И он увидел в этом некую сущность. То была сущность совершенно иного порядка, чем он сам, она имела цель и вершила дело с циклопическим размахом и деликатнейшей точностью, которые он бессилен был исчислить и нанести на спасительную свою карту. Растягиваемый, сжимаемый, Маркус чувствовал, как она волнами ходит вокруг него и сквозь, и в совсем уже страшное мгновенье чуть было не сосредоточился, как она течет через его сознание. Спасла его от светозарного ослепления и гибели, удержала от растворения в неведомой сущности геометрическая фигура, в жгучих играх света пребывавшая недвижным знаком, а может, и чем посерьезнее. Он видел пересекающиеся конусы, вытянутые в бесконечность. Их контурами были ограничены световые струи и всплески. Он видел, что находится у точки пересечения (или сам является ею), и, если не даст пройти всей сущности сквозь себя, она пройдет сама, разрушив препятствие. Нужно удержать вместе свой хрупкий состав, но пропустить ее, как зажигательное стекло сгущает и пропускает солнечный луч. Контуры пылали невыносимо. Он выдохнул: «Господи». Он старался быть и не быть и, что самое опасное, идти вперед.
Он пошел, и сущность двинулась вместе с ним или просто стала видней впереди. Он подумал, что, может быть, умрет, не дойдя до школы, но назад было нельзя: за спиной движение последовательно нарастало. Вот шаг, и другой, и третий. А световые поля колеблются и ревут, наплывают, откатывают, поют.
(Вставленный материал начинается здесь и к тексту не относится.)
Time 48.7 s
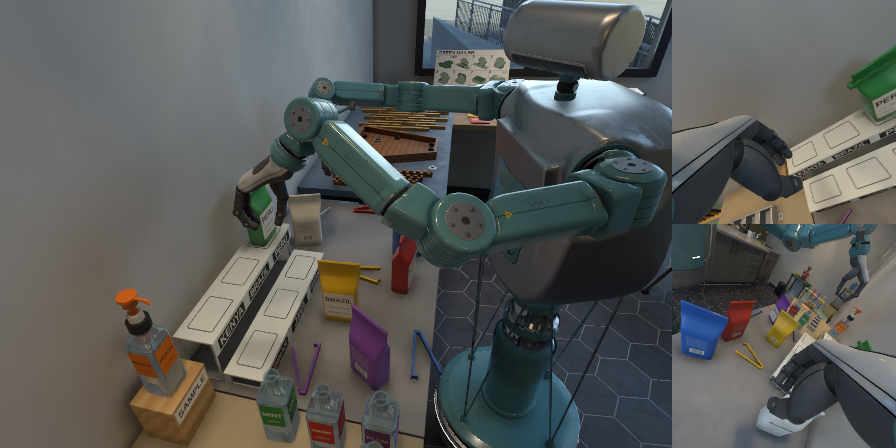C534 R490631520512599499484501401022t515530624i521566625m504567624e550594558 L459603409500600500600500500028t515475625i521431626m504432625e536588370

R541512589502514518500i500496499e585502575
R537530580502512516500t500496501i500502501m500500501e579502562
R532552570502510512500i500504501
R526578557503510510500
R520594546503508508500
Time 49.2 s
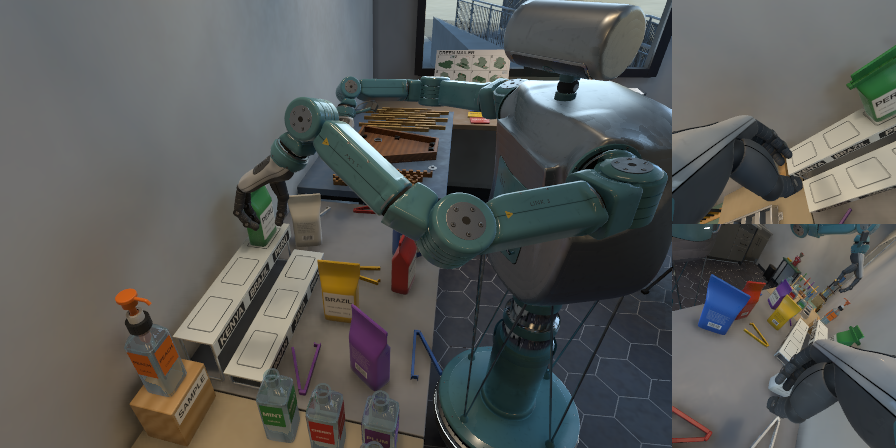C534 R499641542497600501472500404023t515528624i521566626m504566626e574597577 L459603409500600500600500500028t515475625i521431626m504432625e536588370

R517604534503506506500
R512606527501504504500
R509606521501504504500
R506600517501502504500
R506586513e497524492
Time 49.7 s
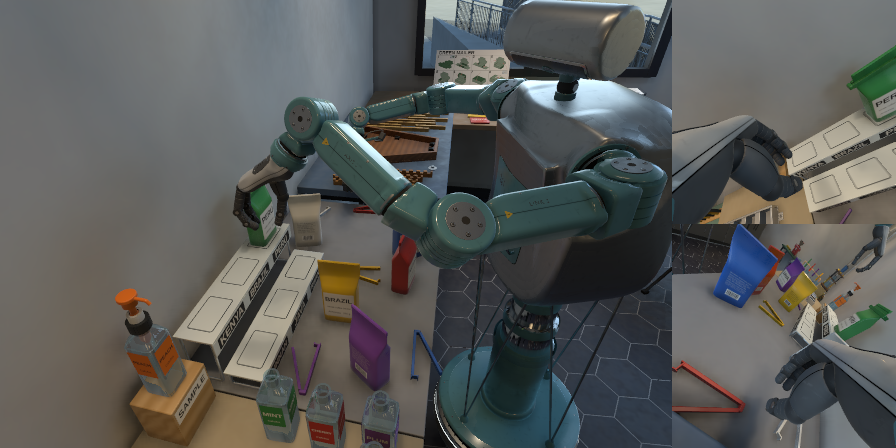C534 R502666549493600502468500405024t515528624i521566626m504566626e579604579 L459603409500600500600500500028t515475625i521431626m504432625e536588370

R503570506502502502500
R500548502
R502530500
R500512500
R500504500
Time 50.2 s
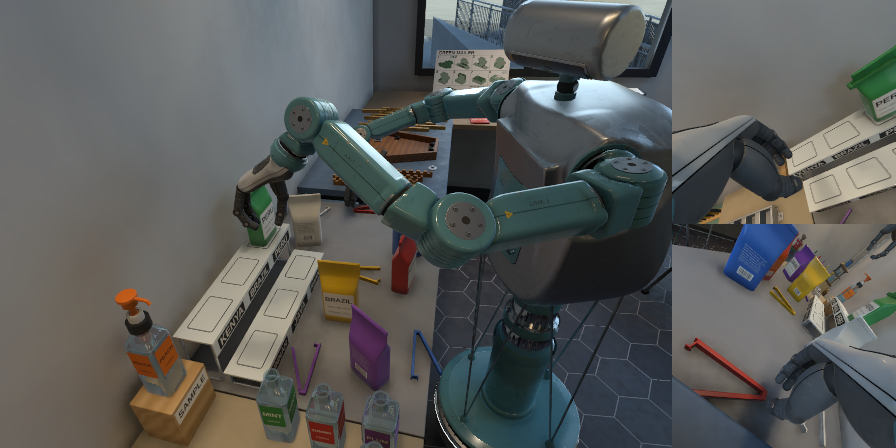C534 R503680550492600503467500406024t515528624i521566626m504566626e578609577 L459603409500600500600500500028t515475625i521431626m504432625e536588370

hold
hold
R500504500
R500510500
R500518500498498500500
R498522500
Каким-то образом он добрался до школы и сумел присесть на низкий парапет аркады против рогатого Моисея, чем-то обязанного Микеланджело и в большей степени – Родену с его грузноватым Бальзаком. Маркус глядел в выпуклые каменные глаза и думал о своем положении.
Сущность, вихрясь, пребывала поодаль. Она остановилась, не дойдя до краснокирпичных стен, и подвижным краем своим тревожила лужайку и теплицы. Маркусу не было пути ни назад, ни вперед. Пока он размышлял, из световых завес выступил, сияя, человек в белой одежде. Казалось, он обитает в свету легко и уверенно. Волосы его мягко курчавились, прохваченные солнцем. Маркус почувствовал привычный холод и мучительно замигал, вглядываясь. Человек оказался Лукасом Симмонсом, идущим в Уродскую лабораторию. Маркус не верил, естественно, ни в знаки, ни в знамения. Но это был уже третий раз. В «Одеоне» и в мясной лавке Лукас протянул ему руку помощи. И вот он является снова. Маркус поднялся и, еле волоча ноги, побрел за ним. В конце концов – заметил внутренний голосок, – кроме Симмонса, тебе совершенно не к кому пойти.
Уродская лаборатория располагалась в одном из старых корпусов. Для физики и химии возвели новую пристройку, кубоид со стеклянными стенами и абстрактными мозаиками. Лаборатория имела вид готический, и готическими золотыми буквами по синему было выведено над дверной аркой: «Естествознание, анатомия и физиология человека». Дверь была дубовая, тяжелая.
Маркус вошел и увидел ряды высоких пустых столов и табуретов, змеино изогнутых медных кранов, лилипутских фарфоровых раковин, газовых труб, ламп под зелеными абажурами. В проеме окна, в солнечных лучах, стоял человек в белом халате, из-под которого выглядывали мятые шерстяные брюки.
– Сэр, – позвал Маркус и дернулся от собственного голоса, показавшегося оглушительным ревом. Но голос был тонок, смутен и слаб, как ступни, которые он больше не мог заставить идти.
Симмонс обернулся с улыбкой:
– Здравствуй, дружище! Ну, что новенького?
Маркус медленно сжал дверную ручку и, цепляясь, ополз на пол. Дверь мотнулась, ненадежна – истую ненависть ощутил он к этой зыбкости.
Симмонс бегом обогнул ряды столов:
– Спокойно. Не волнуйся. У тебя был шок? Ляг, так будет легче.